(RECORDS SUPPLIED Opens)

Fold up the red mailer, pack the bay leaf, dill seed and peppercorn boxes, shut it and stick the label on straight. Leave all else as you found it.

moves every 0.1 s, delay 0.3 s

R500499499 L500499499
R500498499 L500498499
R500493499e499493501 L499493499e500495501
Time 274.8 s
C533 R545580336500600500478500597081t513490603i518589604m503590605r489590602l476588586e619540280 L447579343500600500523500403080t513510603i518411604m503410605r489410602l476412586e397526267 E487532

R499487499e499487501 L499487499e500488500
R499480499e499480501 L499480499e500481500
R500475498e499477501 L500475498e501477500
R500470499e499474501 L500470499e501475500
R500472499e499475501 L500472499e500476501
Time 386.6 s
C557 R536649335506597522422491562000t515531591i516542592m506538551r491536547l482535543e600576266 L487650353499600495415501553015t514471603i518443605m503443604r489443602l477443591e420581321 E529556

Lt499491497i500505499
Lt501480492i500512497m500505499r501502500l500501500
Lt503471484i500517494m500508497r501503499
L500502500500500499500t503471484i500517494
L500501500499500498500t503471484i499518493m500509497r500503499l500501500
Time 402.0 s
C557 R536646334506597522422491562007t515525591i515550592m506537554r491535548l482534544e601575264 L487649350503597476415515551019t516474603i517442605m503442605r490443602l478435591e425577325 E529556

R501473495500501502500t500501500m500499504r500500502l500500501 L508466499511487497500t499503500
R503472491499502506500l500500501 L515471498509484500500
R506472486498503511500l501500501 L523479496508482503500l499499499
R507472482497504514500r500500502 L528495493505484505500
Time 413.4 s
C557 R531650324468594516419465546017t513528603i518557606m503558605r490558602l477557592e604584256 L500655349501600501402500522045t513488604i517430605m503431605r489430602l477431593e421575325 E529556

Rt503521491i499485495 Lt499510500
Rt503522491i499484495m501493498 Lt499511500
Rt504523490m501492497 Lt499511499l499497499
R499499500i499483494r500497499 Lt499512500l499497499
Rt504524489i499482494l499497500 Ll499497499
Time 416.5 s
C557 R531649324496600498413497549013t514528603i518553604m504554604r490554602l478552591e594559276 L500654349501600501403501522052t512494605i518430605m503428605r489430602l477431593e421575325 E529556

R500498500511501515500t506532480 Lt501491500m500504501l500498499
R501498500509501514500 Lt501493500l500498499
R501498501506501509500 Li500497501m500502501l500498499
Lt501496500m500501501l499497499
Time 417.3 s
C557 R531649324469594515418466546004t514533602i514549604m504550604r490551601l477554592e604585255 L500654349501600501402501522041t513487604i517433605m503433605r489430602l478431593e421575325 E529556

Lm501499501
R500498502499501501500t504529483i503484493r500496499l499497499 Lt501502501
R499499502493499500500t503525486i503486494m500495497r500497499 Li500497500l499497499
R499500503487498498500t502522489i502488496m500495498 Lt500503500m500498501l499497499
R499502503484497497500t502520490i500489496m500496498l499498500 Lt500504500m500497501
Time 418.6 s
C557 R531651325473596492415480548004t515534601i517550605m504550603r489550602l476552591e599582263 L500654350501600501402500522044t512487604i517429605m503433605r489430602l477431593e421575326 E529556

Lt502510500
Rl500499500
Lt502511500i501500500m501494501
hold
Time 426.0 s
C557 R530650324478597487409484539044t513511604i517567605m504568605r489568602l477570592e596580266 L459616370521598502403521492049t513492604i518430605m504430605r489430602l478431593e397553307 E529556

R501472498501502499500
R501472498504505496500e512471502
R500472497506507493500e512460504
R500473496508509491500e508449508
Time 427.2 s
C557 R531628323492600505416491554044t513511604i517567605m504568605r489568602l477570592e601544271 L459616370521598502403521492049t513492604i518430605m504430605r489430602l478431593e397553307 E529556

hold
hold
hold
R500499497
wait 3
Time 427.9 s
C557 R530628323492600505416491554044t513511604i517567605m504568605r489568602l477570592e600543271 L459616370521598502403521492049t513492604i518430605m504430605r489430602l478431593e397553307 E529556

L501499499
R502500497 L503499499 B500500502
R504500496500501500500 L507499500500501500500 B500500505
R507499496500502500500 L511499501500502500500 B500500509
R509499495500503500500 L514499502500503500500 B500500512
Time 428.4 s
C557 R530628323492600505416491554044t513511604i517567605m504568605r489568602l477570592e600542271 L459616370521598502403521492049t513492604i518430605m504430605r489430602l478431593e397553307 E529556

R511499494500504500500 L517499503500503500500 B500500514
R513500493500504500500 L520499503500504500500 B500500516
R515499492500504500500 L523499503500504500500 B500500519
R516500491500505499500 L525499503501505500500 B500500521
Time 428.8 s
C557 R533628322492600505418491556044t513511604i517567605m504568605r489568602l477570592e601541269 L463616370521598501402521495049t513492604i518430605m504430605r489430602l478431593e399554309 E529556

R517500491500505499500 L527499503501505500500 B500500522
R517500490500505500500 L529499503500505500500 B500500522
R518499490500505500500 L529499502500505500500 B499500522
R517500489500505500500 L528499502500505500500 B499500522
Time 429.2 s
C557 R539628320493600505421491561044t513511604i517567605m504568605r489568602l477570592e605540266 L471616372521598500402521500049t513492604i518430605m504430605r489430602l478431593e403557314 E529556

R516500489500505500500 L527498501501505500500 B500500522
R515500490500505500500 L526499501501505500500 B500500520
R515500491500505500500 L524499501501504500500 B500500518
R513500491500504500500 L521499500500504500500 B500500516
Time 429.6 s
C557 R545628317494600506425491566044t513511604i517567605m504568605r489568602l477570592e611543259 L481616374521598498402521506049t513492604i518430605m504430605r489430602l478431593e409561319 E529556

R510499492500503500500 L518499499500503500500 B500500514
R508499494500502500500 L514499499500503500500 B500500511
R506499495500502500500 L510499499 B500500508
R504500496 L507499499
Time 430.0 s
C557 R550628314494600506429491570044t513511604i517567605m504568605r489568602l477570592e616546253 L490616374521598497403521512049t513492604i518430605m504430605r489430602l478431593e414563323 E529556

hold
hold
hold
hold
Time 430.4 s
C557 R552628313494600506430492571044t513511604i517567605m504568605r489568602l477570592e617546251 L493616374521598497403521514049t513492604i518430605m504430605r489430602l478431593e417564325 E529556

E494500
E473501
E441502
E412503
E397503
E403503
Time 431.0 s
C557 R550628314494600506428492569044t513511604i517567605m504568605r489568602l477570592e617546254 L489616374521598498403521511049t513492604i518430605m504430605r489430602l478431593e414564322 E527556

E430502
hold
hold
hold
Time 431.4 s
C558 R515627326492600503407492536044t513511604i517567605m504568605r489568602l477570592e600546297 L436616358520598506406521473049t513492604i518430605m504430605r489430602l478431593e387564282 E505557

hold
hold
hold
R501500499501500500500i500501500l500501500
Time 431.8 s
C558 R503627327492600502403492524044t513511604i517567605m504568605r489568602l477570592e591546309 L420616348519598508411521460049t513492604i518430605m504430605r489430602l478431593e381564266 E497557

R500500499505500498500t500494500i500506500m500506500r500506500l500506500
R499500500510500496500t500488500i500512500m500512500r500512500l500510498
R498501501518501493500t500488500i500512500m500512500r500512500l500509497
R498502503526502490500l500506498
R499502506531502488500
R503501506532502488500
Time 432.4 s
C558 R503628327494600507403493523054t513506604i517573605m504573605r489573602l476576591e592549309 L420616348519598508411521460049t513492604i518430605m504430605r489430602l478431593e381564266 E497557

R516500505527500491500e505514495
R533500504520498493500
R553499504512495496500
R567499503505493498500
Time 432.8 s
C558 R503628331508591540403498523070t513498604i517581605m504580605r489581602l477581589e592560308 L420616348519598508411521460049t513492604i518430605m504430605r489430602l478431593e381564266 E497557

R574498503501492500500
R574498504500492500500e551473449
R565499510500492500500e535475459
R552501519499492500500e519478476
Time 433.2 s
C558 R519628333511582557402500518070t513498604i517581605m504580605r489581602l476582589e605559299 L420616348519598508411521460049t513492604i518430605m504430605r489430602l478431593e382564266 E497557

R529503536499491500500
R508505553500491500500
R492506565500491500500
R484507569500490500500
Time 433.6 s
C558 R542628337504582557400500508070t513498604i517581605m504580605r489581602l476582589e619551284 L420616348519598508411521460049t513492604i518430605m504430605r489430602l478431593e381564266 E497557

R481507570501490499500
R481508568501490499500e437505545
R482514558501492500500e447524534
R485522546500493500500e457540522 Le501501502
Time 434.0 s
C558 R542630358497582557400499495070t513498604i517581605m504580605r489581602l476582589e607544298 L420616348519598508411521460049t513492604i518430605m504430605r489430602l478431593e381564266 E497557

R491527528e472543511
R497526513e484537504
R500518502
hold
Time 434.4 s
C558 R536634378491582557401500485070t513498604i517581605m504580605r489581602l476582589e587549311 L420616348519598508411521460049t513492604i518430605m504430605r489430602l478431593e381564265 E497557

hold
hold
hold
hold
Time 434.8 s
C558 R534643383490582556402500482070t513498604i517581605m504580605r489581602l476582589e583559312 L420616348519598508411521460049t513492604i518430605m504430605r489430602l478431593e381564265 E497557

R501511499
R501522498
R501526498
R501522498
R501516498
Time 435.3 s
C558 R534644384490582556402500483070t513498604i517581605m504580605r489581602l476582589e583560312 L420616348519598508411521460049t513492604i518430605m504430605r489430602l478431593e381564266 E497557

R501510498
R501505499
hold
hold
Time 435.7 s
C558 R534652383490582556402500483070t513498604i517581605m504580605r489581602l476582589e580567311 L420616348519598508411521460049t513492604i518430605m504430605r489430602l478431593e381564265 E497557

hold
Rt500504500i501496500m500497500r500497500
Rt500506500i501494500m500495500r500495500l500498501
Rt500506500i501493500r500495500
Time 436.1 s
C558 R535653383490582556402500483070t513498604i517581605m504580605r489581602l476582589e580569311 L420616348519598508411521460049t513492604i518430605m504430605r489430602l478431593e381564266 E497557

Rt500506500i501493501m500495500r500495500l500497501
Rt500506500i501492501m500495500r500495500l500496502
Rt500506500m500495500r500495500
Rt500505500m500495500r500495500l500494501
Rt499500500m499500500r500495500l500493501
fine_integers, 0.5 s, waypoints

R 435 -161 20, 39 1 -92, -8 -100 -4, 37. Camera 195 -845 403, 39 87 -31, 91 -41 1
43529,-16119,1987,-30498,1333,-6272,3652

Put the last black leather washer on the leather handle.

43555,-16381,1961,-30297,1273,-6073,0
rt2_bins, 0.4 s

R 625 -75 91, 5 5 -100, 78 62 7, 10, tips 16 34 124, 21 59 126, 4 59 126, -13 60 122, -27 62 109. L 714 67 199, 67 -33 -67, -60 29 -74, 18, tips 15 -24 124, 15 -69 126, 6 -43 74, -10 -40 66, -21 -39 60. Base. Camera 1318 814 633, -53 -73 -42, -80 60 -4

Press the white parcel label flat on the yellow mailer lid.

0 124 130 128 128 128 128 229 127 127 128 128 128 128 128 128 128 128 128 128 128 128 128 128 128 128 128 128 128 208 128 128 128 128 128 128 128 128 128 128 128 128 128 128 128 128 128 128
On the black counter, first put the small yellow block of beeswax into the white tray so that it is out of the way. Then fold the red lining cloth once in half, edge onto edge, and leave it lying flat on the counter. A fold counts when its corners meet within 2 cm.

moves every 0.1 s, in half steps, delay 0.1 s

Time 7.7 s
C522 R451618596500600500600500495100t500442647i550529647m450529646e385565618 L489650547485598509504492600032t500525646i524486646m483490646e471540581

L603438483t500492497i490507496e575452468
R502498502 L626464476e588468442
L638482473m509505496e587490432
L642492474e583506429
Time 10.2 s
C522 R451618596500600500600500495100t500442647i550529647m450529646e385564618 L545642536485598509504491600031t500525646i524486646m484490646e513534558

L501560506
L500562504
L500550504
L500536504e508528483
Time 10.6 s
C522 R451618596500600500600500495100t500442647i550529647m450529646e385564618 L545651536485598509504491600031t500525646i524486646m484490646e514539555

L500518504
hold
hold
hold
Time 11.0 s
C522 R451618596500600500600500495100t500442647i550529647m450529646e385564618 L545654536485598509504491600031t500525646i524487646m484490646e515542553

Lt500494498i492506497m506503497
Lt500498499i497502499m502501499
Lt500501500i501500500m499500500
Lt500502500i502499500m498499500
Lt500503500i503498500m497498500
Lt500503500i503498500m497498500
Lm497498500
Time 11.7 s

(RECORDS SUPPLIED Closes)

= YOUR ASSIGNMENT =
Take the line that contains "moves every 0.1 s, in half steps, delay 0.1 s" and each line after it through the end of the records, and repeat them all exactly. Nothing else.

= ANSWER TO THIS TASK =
moves every 0.1 s, in half steps, delay 0.1 s

Time 7.7 s
C522 R451618596500600500600500495100t500442647i550529647m450529646e385565618 L489650547485598509504492600032t500525646i524486646m483490646e471540581

L603438483t500492497i490507496e575452468
R502498502 L626464476e588468442
L638482473m509505496e587490432
L642492474e583506429
Time 10.2 s
C522 R451618596500600500600500495100t500442647i550529647m450529646e385564618 L545642536485598509504491600031t500525646i524486646m484490646e513534558

L501560506
L500562504
L500550504
L500536504e508528483
Time 10.6 s
C522 R451618596500600500600500495100t500442647i550529647m450529646e385564618 L545651536485598509504491600031t500525646i524486646m484490646e514539555

L500518504
hold
hold
hold
Time 11.0 s
C522 R451618596500600500600500495100t500442647i550529647m450529646e385564618 L545654536485598509504491600031t500525646i524487646m484490646e515542553

Lt500494498i492506497m506503497
Lt500498499i497502499m502501499
Lt500501500i501500500m499500500
Lt500502500i502499500m498499500
Lt500503500i503498500m497498500
Lt500503500i503498500m497498500
Lm497498500
Time 11.7 s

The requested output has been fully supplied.